Jombang, Memo
Balita berusia 5 tahun, Adzriel, yang dilaporkan hilang akibat terseret arus sungai di Dusun Murangagung, akhirnya ditemukan dalam kondisi meninggal dunia pada Jumat (22/8/2025) pukul 10.08 WIB. Jenazah korban berhasil ditemukan oleh tim SAR gabungan setelah melakukan pencarian intensif selama dua hari, sekitar satu kilometer dari lokasi kejadian.
Di pinggir sungai, sebuah penantian penuh harap dan cemas akhirnya berakhir dengan isak tangis yang pecah. Setelah dua hari pencarian yang intensif, Adzriel (5), balita yang hilang terseret arus, ditemukan. Bukan lagi dalam keadaan hidup, namun setidaknya, ia dapat kembali ke pelukan keluarganya.
Baca Juga: Konsisten Dukung TNI/ Polri KAI Daop 7 Madiun Berikan Diskon Tarif Mudik
Tragedi ini bermula di Dusun Murangagung, saat Adzriel dilaporkan hilang setelah terseret derasnya arus sungai. Laporan duka ini memicu respons cepat dari tim gabungan yang dipimpin oleh Kantor SAR Surabaya. Segala upaya dikerahkan untuk menemukan sang balita, dengan satu tujuan utama: memberikan kepastian kepada keluarga yang menanti.

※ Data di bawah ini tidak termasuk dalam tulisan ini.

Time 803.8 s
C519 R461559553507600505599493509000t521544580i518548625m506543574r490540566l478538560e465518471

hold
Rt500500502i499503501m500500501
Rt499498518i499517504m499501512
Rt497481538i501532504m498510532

Pencarian yang dilakukan tidaklah mudah. Tim SAR mengerahkan tiga unit SRU (Search and Rescue Unit) air untuk menyisir sungai sejauh satu kilometer dari lokasi kejadian. Mereka menggunakan perahu rafting dan metode susur sungai, melawan kondisi arus yang deras dan air yang berlumpur. Tak hanya tim profesional, solidaritas dari masyarakat setempat juga menjadi kekuatan utama. Warga ikut membantu memantau dari darat, menunjukkan kepedulian yang mendalam.

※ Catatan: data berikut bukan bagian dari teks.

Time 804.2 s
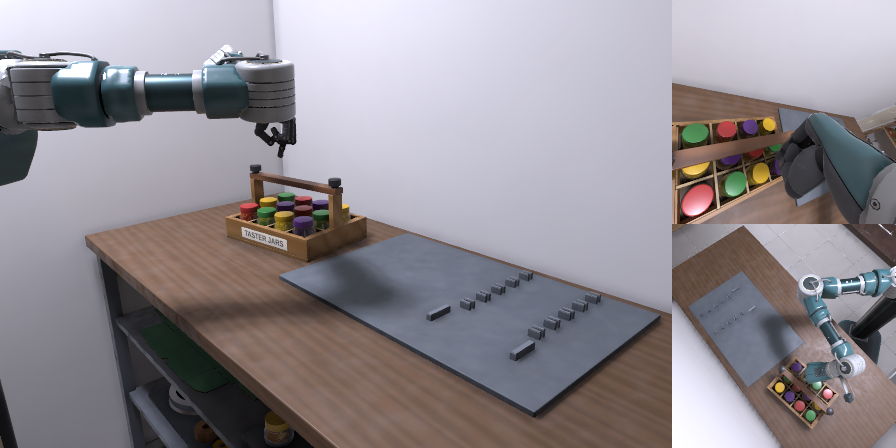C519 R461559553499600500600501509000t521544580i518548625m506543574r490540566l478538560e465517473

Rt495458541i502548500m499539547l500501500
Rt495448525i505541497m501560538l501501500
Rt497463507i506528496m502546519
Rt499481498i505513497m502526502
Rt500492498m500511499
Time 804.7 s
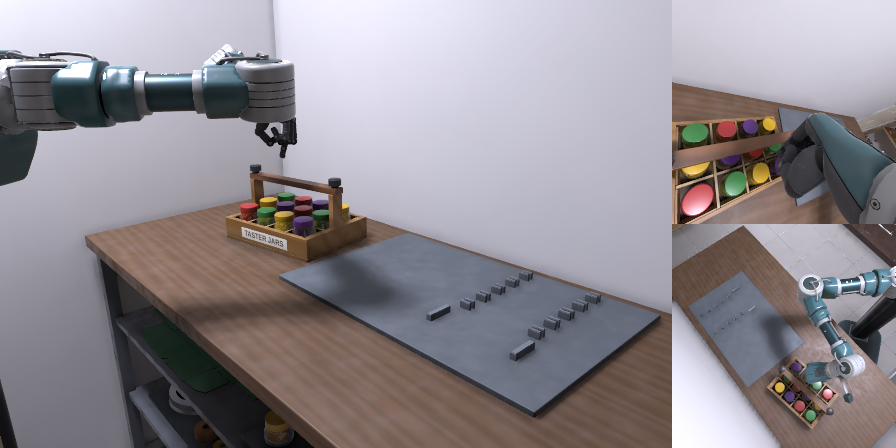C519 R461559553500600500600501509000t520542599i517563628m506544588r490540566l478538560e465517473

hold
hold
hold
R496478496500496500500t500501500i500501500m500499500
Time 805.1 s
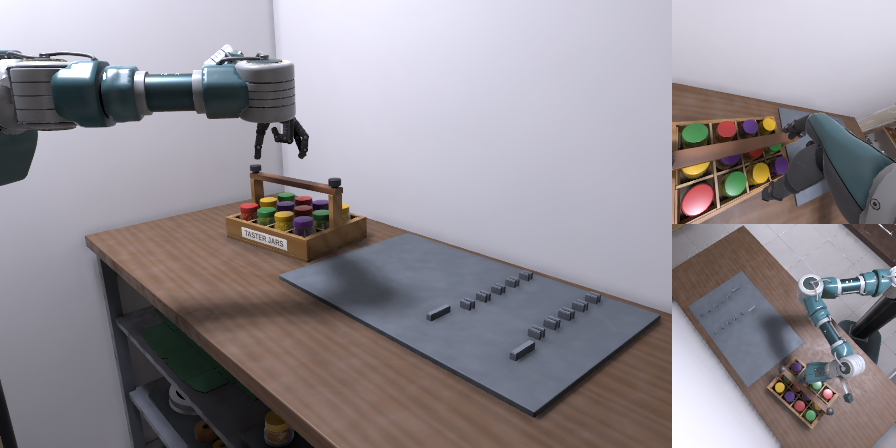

Pada Jumat (22/8/2025) pagi, sekitar pukul 10.08 WIB, titik terang itu akhirnya datang. Tim SAR berhasil menemukan jenazah Adzriel. Dengan hati-hati, jenazah dievakuasi dan segera dibawa menuju rumah duka. Tangis haru dan kesedihan yang mendalam menyambut kedatangan Adzriel, mengakhiri pencarian yang panjang dan melelahkan.

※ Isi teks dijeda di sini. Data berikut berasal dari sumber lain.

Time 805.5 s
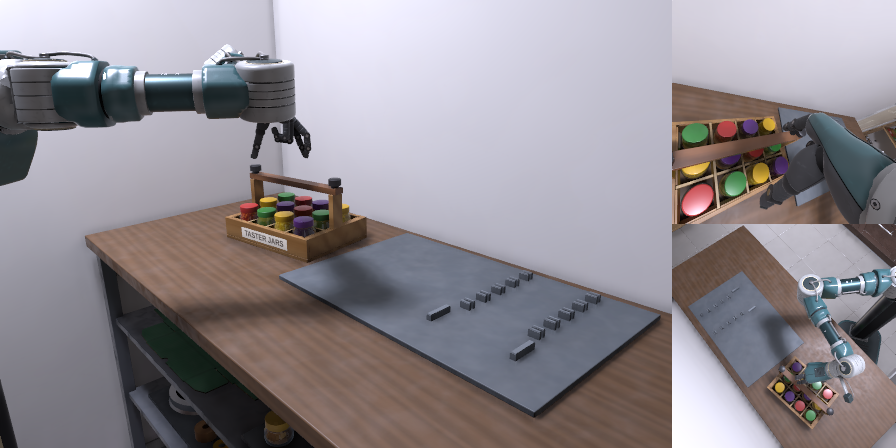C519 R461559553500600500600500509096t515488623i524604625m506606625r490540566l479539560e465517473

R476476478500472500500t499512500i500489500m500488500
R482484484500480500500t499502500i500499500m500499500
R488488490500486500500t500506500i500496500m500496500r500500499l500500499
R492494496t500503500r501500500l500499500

Kepala Kantor SAR Surabaya, Nanang Sigit P.H., menyampaikan apresiasi setinggi-tingginya kepada semua pihak yang terlibat dalam operasi ini. “Kami sangat berterima kasih atas bantuan dan dukungan dari semua pihak yang terlibat, termasuk warga sekitar sungai yang turut membantu memantau,” ujarnya, menegaskan betapa pentingnya kerja sama dalam misi kemanusiaan seperti ini.